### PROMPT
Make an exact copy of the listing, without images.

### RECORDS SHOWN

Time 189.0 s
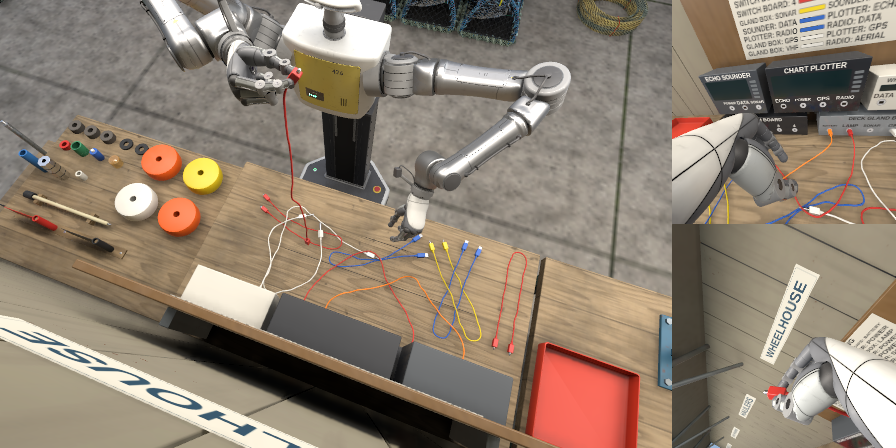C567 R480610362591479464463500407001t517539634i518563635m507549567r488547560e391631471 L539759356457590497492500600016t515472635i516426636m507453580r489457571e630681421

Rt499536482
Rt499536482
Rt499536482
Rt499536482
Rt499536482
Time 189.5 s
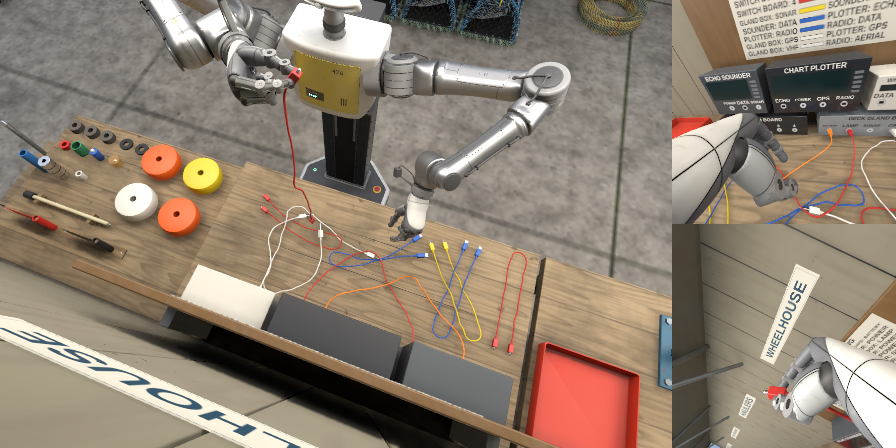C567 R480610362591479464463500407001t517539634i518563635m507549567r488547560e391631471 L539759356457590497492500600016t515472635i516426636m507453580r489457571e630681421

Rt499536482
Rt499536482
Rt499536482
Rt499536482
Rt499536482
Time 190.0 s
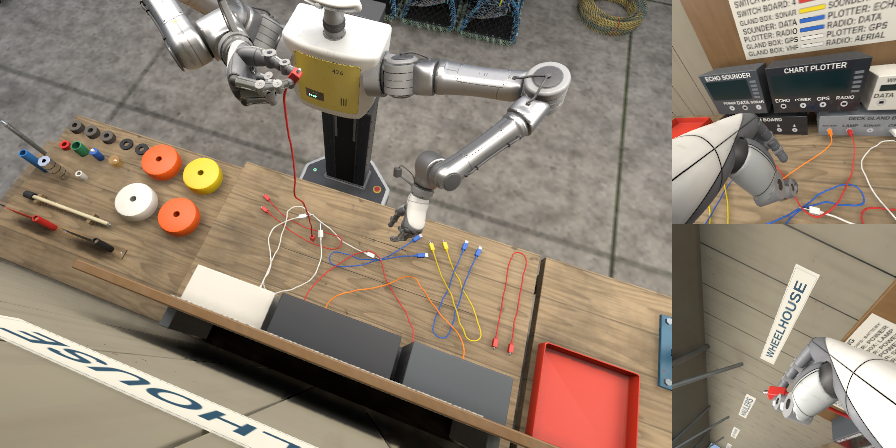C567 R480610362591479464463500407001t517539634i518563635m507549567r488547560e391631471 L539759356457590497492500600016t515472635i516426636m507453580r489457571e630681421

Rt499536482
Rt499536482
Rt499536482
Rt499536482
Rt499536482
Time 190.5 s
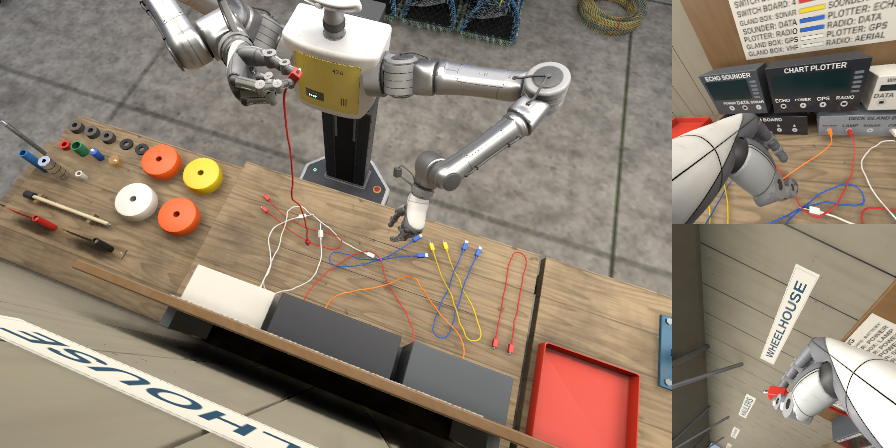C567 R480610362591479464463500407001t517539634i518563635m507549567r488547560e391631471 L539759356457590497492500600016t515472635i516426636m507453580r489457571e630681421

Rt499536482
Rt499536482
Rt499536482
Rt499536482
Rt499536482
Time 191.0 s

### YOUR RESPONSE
Time 189.0 s
C567 R480610362591479464463500407001t517539634i518563635m507549567r488547560e391631471 L539759356457590497492500600016t515472635i516426636m507453580r489457571e630681421

Rt499536482
Rt499536482
Rt499536482
Rt499536482
Rt499536482
Time 189.5 s
C567 R480610362591479464463500407001t517539634i518563635m507549567r488547560e391631471 L539759356457590497492500600016t515472635i516426636m507453580r489457571e630681421

Rt499536482
Rt499536482
Rt499536482
Rt499536482
Rt499536482
Time 190.0 s
C567 R480610362591479464463500407001t517539634i518563635m507549567r488547560e391631471 L539759356457590497492500600016t515472635i516426636m507453580r489457571e630681421

Rt499536482
Rt499536482
Rt499536482
Rt499536482
Rt499536482
Time 190.5 s
C567 R480610362591479464463500407001t517539634i518563635m507549567r488547560e391631471 L539759356457590497492500600016t515472635i516426636m507453580r489457571e630681421

Rt499536482
Rt499536482
Rt499536482
Rt499536482
Rt499536482
Time 191.0 s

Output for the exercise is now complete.